On Thursday, the Project Success youths also had fun painting stepping stones to decorate the garden with bright colors.
South View Upper Elementary School Project Success Site Coordinator John Rankin said the garden has really come along.
“I’ve never grown a watermelon before now,” Rankin too said.
Danville High School and North Ridge Middle School Project Success Site Coordinator Joanna Pickering said Carle reached out to the U of I Extension and then the Extension reached out to Project Success about getting the students involved.
They thought 5th-through-12th grade was the best to work on it, Pickering said. The students learn about community service which is important for them to feel connected to their community and be proud of it and part of it, but they also learn that growing a garden can be easy, Pickering said.

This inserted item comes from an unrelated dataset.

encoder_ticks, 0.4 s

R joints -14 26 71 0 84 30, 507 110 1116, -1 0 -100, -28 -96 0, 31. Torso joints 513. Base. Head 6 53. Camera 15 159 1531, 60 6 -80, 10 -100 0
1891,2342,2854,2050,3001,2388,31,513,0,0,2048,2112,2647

The students had been coming to the garden once a week during the last part of the school year, and now they’re there twice a week during the summer. On average, about 20 students each week having been taking care of the garden during the summer.
“A lot of these kids, they have food deserts where they live, so they don’t have stores where it’s easy to just go get fresh produce,” Pickering said. “So, this is something that we could do, theoretically, in a small space.”

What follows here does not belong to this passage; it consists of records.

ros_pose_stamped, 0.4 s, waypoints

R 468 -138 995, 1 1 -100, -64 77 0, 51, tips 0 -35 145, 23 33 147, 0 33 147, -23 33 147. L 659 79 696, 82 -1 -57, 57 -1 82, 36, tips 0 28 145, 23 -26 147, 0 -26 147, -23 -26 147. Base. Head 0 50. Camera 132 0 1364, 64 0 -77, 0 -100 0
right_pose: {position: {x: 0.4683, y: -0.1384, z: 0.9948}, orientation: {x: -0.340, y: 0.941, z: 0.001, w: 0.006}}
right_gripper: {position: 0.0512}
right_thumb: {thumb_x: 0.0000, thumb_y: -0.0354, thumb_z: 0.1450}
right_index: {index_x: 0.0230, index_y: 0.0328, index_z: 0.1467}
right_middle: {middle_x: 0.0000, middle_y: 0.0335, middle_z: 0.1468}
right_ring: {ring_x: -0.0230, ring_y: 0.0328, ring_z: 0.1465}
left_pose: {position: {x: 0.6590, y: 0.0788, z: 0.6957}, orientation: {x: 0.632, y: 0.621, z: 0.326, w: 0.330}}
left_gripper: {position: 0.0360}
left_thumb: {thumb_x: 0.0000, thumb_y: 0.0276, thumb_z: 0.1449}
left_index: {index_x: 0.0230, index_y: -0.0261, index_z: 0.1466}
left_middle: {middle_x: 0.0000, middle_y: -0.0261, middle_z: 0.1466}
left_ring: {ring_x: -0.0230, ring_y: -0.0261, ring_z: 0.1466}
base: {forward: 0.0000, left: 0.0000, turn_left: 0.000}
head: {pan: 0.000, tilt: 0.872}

They can garden in pots and beds and they don’t need five acres of land, she said.
“They’ve really enjoyed it,” she added.
The DHS students started in April. They took classes sponsored by 4-H, U of I Extension about how to identify plants, what type of plants pair together and what can grow next to each other. Then they chose what plants to put in the garden and did the layouts.

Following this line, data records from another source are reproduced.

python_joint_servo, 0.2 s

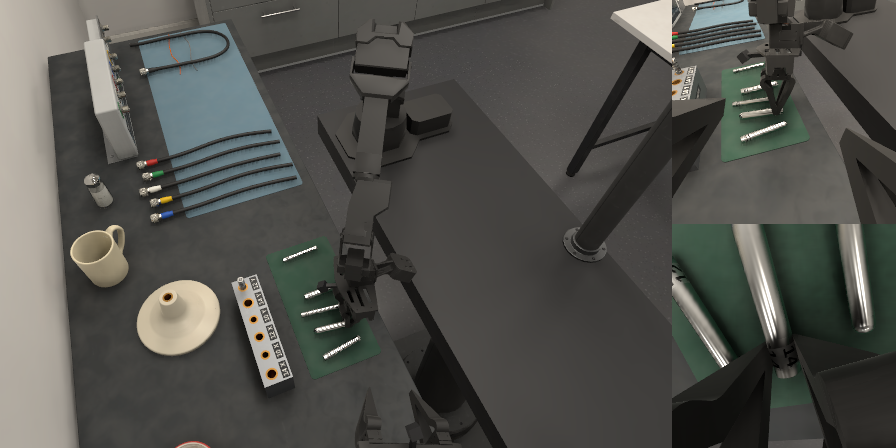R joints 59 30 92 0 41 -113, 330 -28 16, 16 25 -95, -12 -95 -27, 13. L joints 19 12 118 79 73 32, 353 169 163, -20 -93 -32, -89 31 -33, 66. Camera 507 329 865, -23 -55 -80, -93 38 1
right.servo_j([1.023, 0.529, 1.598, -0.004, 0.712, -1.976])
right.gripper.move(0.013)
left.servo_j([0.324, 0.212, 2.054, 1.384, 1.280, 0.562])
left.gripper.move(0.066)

“It really, really took root, so to speak,” Pickering said when the students saw the barren garden boxes, pulled the weeds, planted the plants and checked on them.
She said the South View students also have loved gardening. There are student helpers who always want to water the plants.
The students were really excited to pick the cherries and were going to make cherry pie filling, but Pickering said pie cherries are super sour.
The students also pulled off banana peppers and tasted them.
“This is just like what you get in the store, but you grew it,” Pickering said they told them. The students then made that connection.
In addition to talking to the students about the importance of weeding, they also talked about how flowers in the garden help with bees and pollination.
The pear trees were doing good, but they had four or five pears grouped together and they had to thin them out to grow, Pickering said.
The students also have learned about making salsa, using strawberries and herbs to season and on pizza.
Fifteen-year-old Chaise Ferguson said when she tried a cherry it was really sour.
“I want to try a pear,” she said.
Pickering said the students have made sidewalk art around the garden and have been making identification signs for the growing fruits and vegetables. The neighbors also have been great, keeping an eye on the site, she added.
After the summer, they’ll go back to the school schedule and maintain the garden as necessary, Pickering said.
The students and their families will take some of the produce and recipes home. There could be a community table for additional families to take the leftover produce, and they could distribute the fruits and vegetables through food banks.
“I couldn’t be more proud of the kids,” Pickering said. “They have done an excellent job.”